Welcome to Doom9's Forum, THE in-place to be for everyone interested in DVD conversion.

Before you start posting please read the forum rules. By posting to this forum you agree to abide by the rules.

 

Go Back   Doom9's Forum > Video Encoding > MPEG-4 AVC / H.264
Register FAQ Calendar Today's Posts Search

Reply
 
Thread Tools Search this Thread Display Modes
Old 12th September 2008, 21:20   #1  |  Link
scjohnson
Registered User
 
Join Date: Aug 2008
Posts: 4
Threading and latency in x264

I am interested in more fully understanding the current x264 threading mechanism and expected roadmap. I was using an old (2 1/2 years) version of x264 in a multi-cpu environment (>>1). In those days, threading was handled by slicing the frame. My understanding is the current algorithm threads by frames instead. Unfortunately, if your goals is streaming compression you worry about the latencies this approach introduces.

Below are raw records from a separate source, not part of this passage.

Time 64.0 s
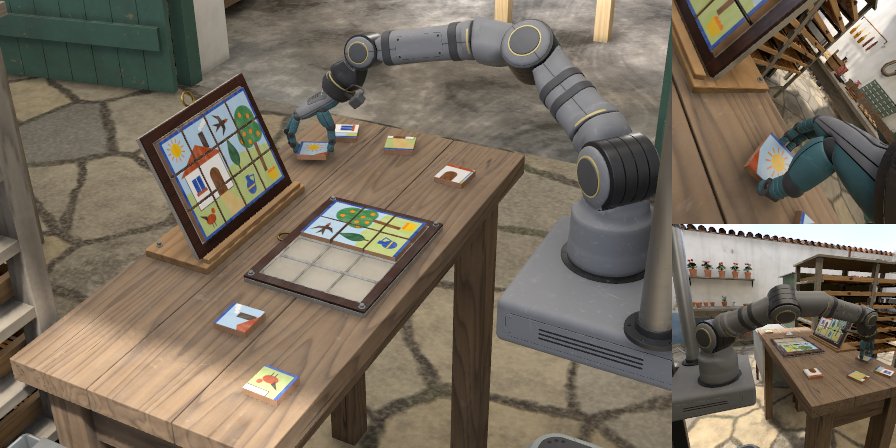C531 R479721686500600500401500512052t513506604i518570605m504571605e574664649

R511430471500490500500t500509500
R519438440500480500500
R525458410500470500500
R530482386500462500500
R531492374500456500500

Naively if I could run a streaming compression on 15 processor in real time, that would introduce a 1/2 second latency right off the top in a 30fps environment (for example). Is my naive view of the x264 approach correct? Any thoughts of the best way to tackle this (other than waiting for faster processors)?

I did some searching on this and other forums, but only found this as the most recent comment. My apologies if I've missed this being discussed at length here or elsewhere.

Thanks.
scjohnson is offline   Reply With Quote
Old 12th September 2008, 23:45   #2  |  Link
fields_g
x264... Brilliant!
 
Join Date: Mar 2005
Location: Rockville, MD
Posts: 167
There has been vast changes in speed and quality over the last 2.5 years. It is true that x264 is frame based now. Ok... let me get some clarification from you.
1) Is 30fps what you are able to achieve right now with the old version?
2) 15 (processors) is not a very "computer-like" number. What is your setup?
3) What command line parameters are you using?

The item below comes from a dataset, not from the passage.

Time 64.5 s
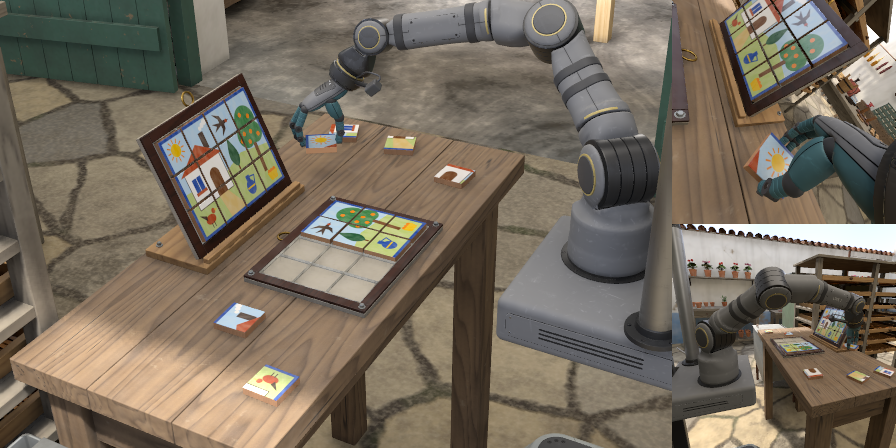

I might not be the one to be able to give you a good answer, but with the above answers, the community will have a little more info to help you out.
fields_g is offline   Reply With Quote
Old 13th September 2008, 01:02   #3  |  Link
Dark Shikari
x264 developer
 
Dark Shikari's Avatar
 
Join Date: Sep 2005
Posts: 8,666
Yes, the current threading method has such latency, which could be problematic for applications that need extremely low latency, such as videoconferencing. However, x264 doesn't need more than one thread to do realtime SD encoding, so you can still get that realtime with near-zero latency. HD encoding can be done with just two or three threads on a top-end CPU, for just a couple frames of latency.
Dark Shikari is offline   Reply With Quote
Old 15th September 2008, 16:55   #4  |  Link
scjohnson
Registered User
 
Join Date: Aug 2008
Posts: 4
Thanks for the prompt responses.

What I'm interested in is real-time 1080p/30 encoding. For HD applications I've primarily seen parallel encoding, but to do this real time requires a number of processors. I'm in a low-power environment where you wouldn't choose to use a top-end CPU, but opt instead for lower clock rate and more processors.

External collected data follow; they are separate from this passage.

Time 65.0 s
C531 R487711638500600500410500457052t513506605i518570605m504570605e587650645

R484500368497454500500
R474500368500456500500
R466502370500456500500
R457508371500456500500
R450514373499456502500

I haven't performed a port of the most recent x264 code base to this kind of platform, but my results using someone else's port of the x264 code from 2006 required about 16 processors for real-time on an HD stream. If the current code is approximately as fast, but uses frame-based threading this would introduce a 1/2 second delay (unacceptable in some environments).

That's running on a 720p/30 with qp=24, resulting in a 5Mb/s output for my data -- about as low of resolution as I can stand. For 1080p, it's worse of course. As you may have guessed, I'm not using any standard OTS platform and porting the most recent x264 to it will take some effort. I'm trying to evaluate if it's worth it.

If the current code is significantly faster, perhaps a reduction from the 1/2 to something below 1/4 would work.

I was also curious to understand why the choice was made to be frame-based rather than slice-based threaded. (Ease of programming? Something more subtle?)

I'm not sure I've clarified my questions at all, but do appreciate the thoughts.

Thanks again.
scjohnson is offline   Reply With Quote
Old 15th September 2008, 17:58   #5  |  Link
Dark Shikari
x264 developer
 
Dark Shikari's Avatar
 
Join Date: Sep 2005
Posts: 8,666
Quote:
Originally Posted by scjohnson View Post
Thanks for the prompt responses.

What I'm interested in is real-time 1080p/30 encoding. For HD applications I've primarily seen parallel encoding, but to do this real time requires a number of processors. I'm in a low-power environment where you wouldn't choose to use a top-end CPU, but opt instead for lower clock rate and more processors.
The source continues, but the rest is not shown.